In a lot of ways the normality assumption is the least important assumption in a linear model. Instead worry more about assumptions like homogeneity of variance, independence of errors, and lack of correlated measurement error. The consequences that breaches of these assumptions could have are much more crucial than for a lack of normality. E.g., coefficients from the linear model remain unbiased, consistent and efficient even without normality, but that won't be the case if these other assumptions are breached.
 

ninja

New Member
#8
Hi, thanks for the reply : ) Sadly the skewness is only mild after the transformation, it was about 9 with some variables pre log10. However, I think what you are saying is still relevant here and maybe I can just go ahead with ANOVA post transformation with a couple of slightly skewed condition's data. I can't say whether the assumption of homogeneity of variance will be met as yet, but pre transformation I did have to use greenhouse-geisser for one of my variables. Hopefully by tomorrow night I will be a bit closer to an answer with that.
 

hlsmith

Not a robit
#9
And dont forget that once you get everything ironed out, to make sure you interprete your transformed results correctly.
 
#10
Hi all, I've managed to finish one of my studies - I'm just totally confused though - with the ANOVA, I now get that it is robust to quite strange distributions in that I won't need to transform just because of that. I've plotted the residuals though as suggested and they aren't normally distributed. Is this a problem? I don't actually know what bootstrapping does, so if I need this can anyone please let me know why I would use it? Thank you sooooo much!!!!
 

CB

Super Moderator
#11
In (conventional) analytic statistics, the sampling distribution of a statistic (e.g., a group mean) is constructed by making assumptions about the data that statistic is based on. E.g., we often assume sampling distributions are normal, based on the assumption that they are estimated from models that have a normally distributed error term. It's the sampling distribution that we use to make inferences from the sample to the population.

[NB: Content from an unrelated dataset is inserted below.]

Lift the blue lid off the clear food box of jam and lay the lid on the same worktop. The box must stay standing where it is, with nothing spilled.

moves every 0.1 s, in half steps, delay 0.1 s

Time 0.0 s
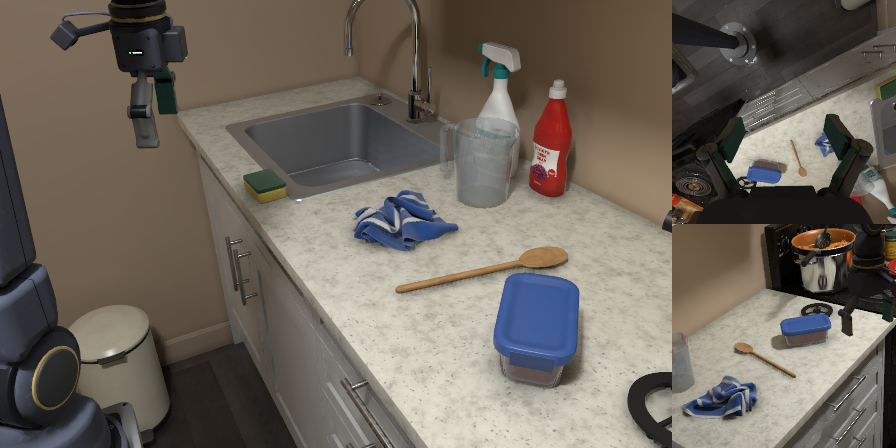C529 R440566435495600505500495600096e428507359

In bootstrapping a sampling distribution is approximated empirically, by sampling with replacement from the original sample a large number of times. The resulting sampling distribution will not generally exactly follow any defined probability distribution. The result is that you do not need to assume that the sampling distribution is normal (or that the errors are normal). The advantage of this method over something like transformation is that you are still applying the same familar ANOVA, with results that can be interpreted in the usual way; you are just obtaining standard errors, confidence intervals and/or p values in a manner that avoids relying on the normality assumption. You can find a nice intro here.
 
#12
Thank you for replying! :) Would looking at the coefficient of variation help me with seeing if the sampling distributions are similar enough? If so, I've calculated I have a maximum of about .55 difference between the outcome measures CVs, and some are much less. With N=65 and some skew on the residuals (up to 2) do you think I would still be ok to use ANOVA without transformation or bootstrapping? It's a repeated measures design so I'm not sure how important homogenity of variance is in that situation? Think I am getting there now, although my brain hurts haha
 
#13
Also, might as well mention, I'm going to be running multiple regressions with the data after the ANOVA and correlations - would I be able to follow the same protocol as I'm going to with the ANOVA, I guess depending on what that is going to be (transform or not)
 

CB

Super Moderator
#14
When checking the homoscedasticity (constant variance) assumption, you need to primarily look at the variances in the individual groups, not the coefficient of variation.

Multiple regression has similar assumptions to RM Anova (though not quite the same). They both assume homoscedasticity and normality of errors, but are fairly robust to breaches of the latter assumption. So probably the same protocol for both would be reasonable.